Over the weekend, members of the National Guard carrying assault rifles were seen turning back migrants in Ciudad Juárez, Chihuahua.

A photograph taken in the northern border city and published by the news agency AFP showed one guardsman pulling back a woman who was holding the hand of a young girl while another agent was poised to intercept the path of a third female migrant.

The image triggered criticism of Mexico’s enforcement of stricter immigration policies.
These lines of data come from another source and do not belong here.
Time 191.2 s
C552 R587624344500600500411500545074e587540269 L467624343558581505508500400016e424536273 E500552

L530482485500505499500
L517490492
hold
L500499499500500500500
“This is how Mexico is becoming Trump’s immigration police and the United States’ waiting room,” wrote journalist Jorge Ramos on Twitter.

A soldier holds on to a woman while a girl appears to make a run for it.
A soldier holds on to a woman while a girl appears to make a run for it.
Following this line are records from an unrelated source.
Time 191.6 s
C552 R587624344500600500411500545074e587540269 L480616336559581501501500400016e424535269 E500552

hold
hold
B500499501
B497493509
“The National Guard, in theory, shouldn’t be repressing those who want to cross to the United States,” said Isabel Sánchez, coordinator for a Ciudad Juárez civic group with a focus on security and justice.

However, a poll published by the newspaper El Financiero last week showed that there is strong support in Mexico for strong immigration enforcement.

Almost two-thirds of respondents said that the government should close the southern border to migrants, and an even higher percentage supported the deployment of the National Guard to enforce stricter immigration policies.

The Associated Press reported that about 100 migrants were transported yesterday to a detention center in Arriaga, Chiapas, while Milenio TV said that 146 people were detained in a private home in Querétaro and more than 100 migrants were taken away from a hotel in Veracruz.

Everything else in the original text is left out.